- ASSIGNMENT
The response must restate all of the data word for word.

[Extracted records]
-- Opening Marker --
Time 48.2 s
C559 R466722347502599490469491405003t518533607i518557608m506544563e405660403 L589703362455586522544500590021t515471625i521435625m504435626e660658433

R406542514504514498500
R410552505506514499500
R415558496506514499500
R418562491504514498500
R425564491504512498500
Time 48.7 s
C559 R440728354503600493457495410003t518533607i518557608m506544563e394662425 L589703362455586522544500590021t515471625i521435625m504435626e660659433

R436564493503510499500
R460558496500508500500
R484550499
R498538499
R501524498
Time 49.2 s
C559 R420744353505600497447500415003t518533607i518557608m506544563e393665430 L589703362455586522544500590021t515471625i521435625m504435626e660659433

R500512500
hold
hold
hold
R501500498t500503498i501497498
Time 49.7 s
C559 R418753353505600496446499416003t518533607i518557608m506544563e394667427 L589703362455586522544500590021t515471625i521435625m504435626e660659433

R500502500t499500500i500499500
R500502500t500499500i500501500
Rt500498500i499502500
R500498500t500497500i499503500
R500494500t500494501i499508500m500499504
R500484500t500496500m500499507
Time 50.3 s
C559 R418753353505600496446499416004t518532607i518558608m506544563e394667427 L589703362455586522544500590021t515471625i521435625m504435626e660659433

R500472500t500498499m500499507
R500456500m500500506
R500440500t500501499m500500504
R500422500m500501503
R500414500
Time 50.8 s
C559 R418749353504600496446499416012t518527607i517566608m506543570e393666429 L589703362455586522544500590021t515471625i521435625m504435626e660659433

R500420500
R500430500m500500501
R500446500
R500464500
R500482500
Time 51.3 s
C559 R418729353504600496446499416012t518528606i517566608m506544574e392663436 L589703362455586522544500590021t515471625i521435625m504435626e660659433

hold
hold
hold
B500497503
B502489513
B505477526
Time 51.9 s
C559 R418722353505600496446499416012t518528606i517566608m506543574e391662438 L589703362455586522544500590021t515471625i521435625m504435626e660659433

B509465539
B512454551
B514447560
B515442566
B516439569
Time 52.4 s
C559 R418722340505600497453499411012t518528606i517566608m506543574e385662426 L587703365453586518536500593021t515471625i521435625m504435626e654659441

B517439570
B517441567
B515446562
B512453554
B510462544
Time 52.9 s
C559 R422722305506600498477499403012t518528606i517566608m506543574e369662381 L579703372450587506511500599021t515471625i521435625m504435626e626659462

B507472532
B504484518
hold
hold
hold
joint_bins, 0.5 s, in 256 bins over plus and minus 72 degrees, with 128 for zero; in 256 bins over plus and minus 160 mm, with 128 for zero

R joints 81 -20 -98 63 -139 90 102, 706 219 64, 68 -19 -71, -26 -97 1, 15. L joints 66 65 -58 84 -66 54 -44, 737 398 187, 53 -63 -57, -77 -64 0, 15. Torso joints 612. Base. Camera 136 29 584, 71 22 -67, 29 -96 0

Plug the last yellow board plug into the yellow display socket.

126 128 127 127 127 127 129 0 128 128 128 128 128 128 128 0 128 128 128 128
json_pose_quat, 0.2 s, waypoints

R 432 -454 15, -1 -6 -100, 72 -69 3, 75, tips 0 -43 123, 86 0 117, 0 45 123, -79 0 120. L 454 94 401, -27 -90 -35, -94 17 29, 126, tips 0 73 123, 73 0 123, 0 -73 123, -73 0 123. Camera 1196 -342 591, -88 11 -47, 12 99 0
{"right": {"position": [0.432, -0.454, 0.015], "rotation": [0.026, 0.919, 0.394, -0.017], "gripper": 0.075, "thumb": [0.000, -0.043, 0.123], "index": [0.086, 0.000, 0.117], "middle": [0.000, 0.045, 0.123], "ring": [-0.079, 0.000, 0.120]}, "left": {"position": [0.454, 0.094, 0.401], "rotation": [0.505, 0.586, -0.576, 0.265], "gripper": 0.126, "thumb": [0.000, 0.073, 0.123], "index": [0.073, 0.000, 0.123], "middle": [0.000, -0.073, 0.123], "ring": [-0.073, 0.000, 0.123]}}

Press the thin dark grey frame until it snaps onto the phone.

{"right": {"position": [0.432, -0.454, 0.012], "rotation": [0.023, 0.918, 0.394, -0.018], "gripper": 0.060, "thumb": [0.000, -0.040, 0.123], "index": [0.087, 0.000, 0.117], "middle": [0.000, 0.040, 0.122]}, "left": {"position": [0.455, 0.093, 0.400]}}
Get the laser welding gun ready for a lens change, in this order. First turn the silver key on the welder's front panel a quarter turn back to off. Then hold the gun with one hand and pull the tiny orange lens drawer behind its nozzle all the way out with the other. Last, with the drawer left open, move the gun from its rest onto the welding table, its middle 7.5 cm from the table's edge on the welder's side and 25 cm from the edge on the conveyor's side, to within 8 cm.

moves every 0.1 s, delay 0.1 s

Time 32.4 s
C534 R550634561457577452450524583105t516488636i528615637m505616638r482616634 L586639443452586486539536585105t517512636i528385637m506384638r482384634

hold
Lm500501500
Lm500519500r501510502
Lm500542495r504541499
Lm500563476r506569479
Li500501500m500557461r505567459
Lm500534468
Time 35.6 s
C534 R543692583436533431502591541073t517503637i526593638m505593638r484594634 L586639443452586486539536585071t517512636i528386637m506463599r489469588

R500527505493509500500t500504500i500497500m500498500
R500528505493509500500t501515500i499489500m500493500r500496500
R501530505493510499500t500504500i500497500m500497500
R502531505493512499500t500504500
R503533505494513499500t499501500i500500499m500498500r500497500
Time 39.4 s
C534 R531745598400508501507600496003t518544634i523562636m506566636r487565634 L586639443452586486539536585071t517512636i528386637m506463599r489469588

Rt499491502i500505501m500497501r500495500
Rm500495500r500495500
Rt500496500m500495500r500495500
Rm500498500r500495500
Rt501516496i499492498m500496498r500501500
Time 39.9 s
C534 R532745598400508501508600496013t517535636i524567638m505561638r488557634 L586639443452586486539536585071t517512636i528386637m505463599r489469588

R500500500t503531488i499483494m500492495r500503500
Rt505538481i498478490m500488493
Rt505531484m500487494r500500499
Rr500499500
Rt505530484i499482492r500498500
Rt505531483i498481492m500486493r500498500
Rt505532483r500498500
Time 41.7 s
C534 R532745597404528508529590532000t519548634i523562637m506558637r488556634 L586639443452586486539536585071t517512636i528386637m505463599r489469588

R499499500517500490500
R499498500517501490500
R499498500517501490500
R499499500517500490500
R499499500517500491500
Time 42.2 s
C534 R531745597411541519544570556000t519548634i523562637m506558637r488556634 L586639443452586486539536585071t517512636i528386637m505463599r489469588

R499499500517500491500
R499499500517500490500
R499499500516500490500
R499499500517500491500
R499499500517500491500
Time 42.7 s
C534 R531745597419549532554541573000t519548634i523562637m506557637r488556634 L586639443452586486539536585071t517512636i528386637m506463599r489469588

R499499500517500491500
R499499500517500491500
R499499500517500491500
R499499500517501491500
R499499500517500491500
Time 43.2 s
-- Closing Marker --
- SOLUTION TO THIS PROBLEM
Time 48.2 s
C559 R466722347502599490469491405003t518533607i518557608m506544563e405660403 L589703362455586522544500590021t515471625i521435625m504435626e660658433

R406542514504514498500
R410552505506514499500
R415558496506514499500
R418562491504514498500
R425564491504512498500
Time 48.7 s
C559 R440728354503600493457495410003t518533607i518557608m506544563e394662425 L589703362455586522544500590021t515471625i521435625m504435626e660659433

R436564493503510499500
R460558496500508500500
R484550499
R498538499
R501524498
Time 49.2 s
C559 R420744353505600497447500415003t518533607i518557608m506544563e393665430 L589703362455586522544500590021t515471625i521435625m504435626e660659433

R500512500
hold
hold
hold
R501500498t500503498i501497498
Time 49.7 s
C559 R418753353505600496446499416003t518533607i518557608m506544563e394667427 L589703362455586522544500590021t515471625i521435625m504435626e660659433

R500502500t499500500i500499500
R500502500t500499500i500501500
Rt500498500i499502500
R500498500t500497500i499503500
R500494500t500494501i499508500m500499504
R500484500t500496500m500499507
Time 50.3 s
C559 R418753353505600496446499416004t518532607i518558608m506544563e394667427 L589703362455586522544500590021t515471625i521435625m504435626e660659433

R500472500t500498499m500499507
R500456500m500500506
R500440500t500501499m500500504
R500422500m500501503
R500414500
Time 50.8 s
C559 R418749353504600496446499416012t518527607i517566608m506543570e393666429 L589703362455586522544500590021t515471625i521435625m504435626e660659433

R500420500
R500430500m500500501
R500446500
R500464500
R500482500
Time 51.3 s
C559 R418729353504600496446499416012t518528606i517566608m506544574e392663436 L589703362455586522544500590021t515471625i521435625m504435626e660659433

hold
hold
hold
B500497503
B502489513
B505477526
Time 51.9 s
C559 R418722353505600496446499416012t518528606i517566608m506543574e391662438 L589703362455586522544500590021t515471625i521435625m504435626e660659433

B509465539
B512454551
B514447560
B515442566
B516439569
Time 52.4 s
C559 R418722340505600497453499411012t518528606i517566608m506543574e385662426 L587703365453586518536500593021t515471625i521435625m504435626e654659441

B517439570
B517441567
B515446562
B512453554
B510462544
Time 52.9 s
C559 R422722305506600498477499403012t518528606i517566608m506543574e369662381 L579703372450587506511500599021t515471625i521435625m504435626e626659462

B507472532
B504484518
hold
hold
hold
joint_bins, 0.5 s, in 256 bins over plus and minus 72 degrees, with 128 for zero; in 256 bins over plus and minus 160 mm, with 128 for zero

R joints 81 -20 -98 63 -139 90 102, 706 219 64, 68 -19 -71, -26 -97 1, 15. L joints 66 65 -58 84 -66 54 -44, 737 398 187, 53 -63 -57, -77 -64 0, 15. Torso joints 612. Base. Camera 136 29 584, 71 22 -67, 29 -96 0

Plug the last yellow board plug into the yellow display socket.

126 128 127 127 127 127 129 0 128 128 128 128 128 128 128 0 128 128 128 128
json_pose_quat, 0.2 s, waypoints

R 432 -454 15, -1 -6 -100, 72 -69 3, 75, tips 0 -43 123, 86 0 117, 0 45 123, -79 0 120. L 454 94 401, -27 -90 -35, -94 17 29, 126, tips 0 73 123, 73 0 123, 0 -73 123, -73 0 123. Camera 1196 -342 591, -88 11 -47, 12 99 0
{"right": {"position": [0.432, -0.454, 0.015], "rotation": [0.026, 0.919, 0.394, -0.017], "gripper": 0.075, "thumb": [0.000, -0.043, 0.123], "index": [0.086, 0.000, 0.117], "middle": [0.000, 0.045, 0.123], "ring": [-0.079, 0.000, 0.120]}, "left": {"position": [0.454, 0.094, 0.401], "rotation": [0.505, 0.586, -0.576, 0.265], "gripper": 0.126, "thumb": [0.000, 0.073, 0.123], "index": [0.073, 0.000, 0.123], "middle": [0.000, -0.073, 0.123], "ring": [-0.073, 0.000, 0.123]}}

Press the thin dark grey frame until it snaps onto the phone.

{"right": {"position": [0.432, -0.454, 0.012], "rotation": [0.023, 0.918, 0.394, -0.018], "gripper": 0.060, "thumb": [0.000, -0.040, 0.123], "index": [0.087, 0.000, 0.117], "middle": [0.000, 0.040, 0.122]}, "left": {"position": [0.455, 0.093, 0.400]}}
Get the laser welding gun ready for a lens change, in this order. First turn the silver key on the welder's front panel a quarter turn back to off. Then hold the gun with one hand and pull the tiny orange lens drawer behind its nozzle all the way out with the other. Last, with the drawer left open, move the gun from its rest onto the welding table, its middle 7.5 cm from the table's edge on the welder's side and 25 cm from the edge on the conveyor's side, to within 8 cm.

moves every 0.1 s, delay 0.1 s

Time 32.4 s
C534 R550634561457577452450524583105t516488636i528615637m505616638r482616634 L586639443452586486539536585105t517512636i528385637m506384638r482384634

hold
Lm500501500
Lm500519500r501510502
Lm500542495r504541499
Lm500563476r506569479
Li500501500m500557461r505567459
Lm500534468
Time 35.6 s
C534 R543692583436533431502591541073t517503637i526593638m505593638r484594634 L586639443452586486539536585071t517512636i528386637m506463599r489469588

R500527505493509500500t500504500i500497500m500498500
R500528505493509500500t501515500i499489500m500493500r500496500
R501530505493510499500t500504500i500497500m500497500
R502531505493512499500t500504500
R503533505494513499500t499501500i500500499m500498500r500497500
Time 39.4 s
C534 R531745598400508501507600496003t518544634i523562636m506566636r487565634 L586639443452586486539536585071t517512636i528386637m506463599r489469588

Rt499491502i500505501m500497501r500495500
Rm500495500r500495500
Rt500496500m500495500r500495500
Rm500498500r500495500
Rt501516496i499492498m500496498r500501500
Time 39.9 s
C534 R532745598400508501508600496013t517535636i524567638m505561638r488557634 L586639443452586486539536585071t517512636i528386637m505463599r489469588

R500500500t503531488i499483494m500492495r500503500
Rt505538481i498478490m500488493
Rt505531484m500487494r500500499
Rr500499500
Rt505530484i499482492r500498500
Rt505531483i498481492m500486493r500498500
Rt505532483r500498500
Time 41.7 s
C534 R532745597404528508529590532000t519548634i523562637m506558637r488556634 L586639443452586486539536585071t517512636i528386637m505463599r489469588

R499499500517500490500
R499498500517501490500
R499498500517501490500
R499499500517500490500
R499499500517500491500
Time 42.2 s
C534 R531745597411541519544570556000t519548634i523562637m506558637r488556634 L586639443452586486539536585071t517512636i528386637m505463599r489469588

R499499500517500491500
R499499500517500490500
R499499500516500490500
R499499500517500491500
R499499500517500491500
Time 42.7 s
C534 R531745597419549532554541573000t519548634i523562637m506557637r488556634 L586639443452586486539536585071t517512636i528386637m506463599r489469588

R499499500517500491500
R499499500517500491500
R499499500517500491500
R499499500517501491500
R499499500517500491500
Time 43.2 s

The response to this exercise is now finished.